Insulin has many beneficial effects

Insulin exerts an anti-inflammatory effect by reducing the increase in C-reactive protein and serum amyloid A.30 It also partially restores insulin-stimulated endothelial function,31 facilitates vasodilation by increasing nitric oxide production,32 and improves fibrinolytic profiles.33 Early initiation of insulin therapy can increase peripheral insulin sensitivity and preserve beta cell function.34-36

When oral agents have failed, insulin can significantly improve patients’ beta cell function,34,35,37 and short periods of insulin therapy in patients newly diagnosed with T2DM may even set the foundation for better long-term control.38,39

But not all insulin is alike
Ideally, insulin therapy should mimic physiologic insulin secretion. However, conventional human insulin products fail to do so because of their suboptimal pharmacodynamic profiles. With recombinant DNA technology, molecular modifications of the human insulin molecule have overcome some of the limitations of conventional human insulin products.
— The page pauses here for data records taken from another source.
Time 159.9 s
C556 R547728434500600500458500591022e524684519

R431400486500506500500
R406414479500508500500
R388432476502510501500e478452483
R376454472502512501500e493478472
Unfortunately, many practitioners still hold insulin in reserve until combination therapy with oral agents has failed, possibly resulting in years of suboptimal glycemic control. Newer strategies recommend earlier initiation of insulin—ie, once diet and exercise fail, or when treatment with 1 oral agent fails. The development of insulin analogs is a significant milestone on the road to achieving improved outcomes for patients with T2DM.

Rapid-acting agents
Compared with regular human insulin, newer rapid-acting insulin analogs may improve glycemic control when used at mealtimes. However, due to their shorter half-lives, these insulin analogs require augmentation with basal insulin to control hyperglycemia between meals and during the night.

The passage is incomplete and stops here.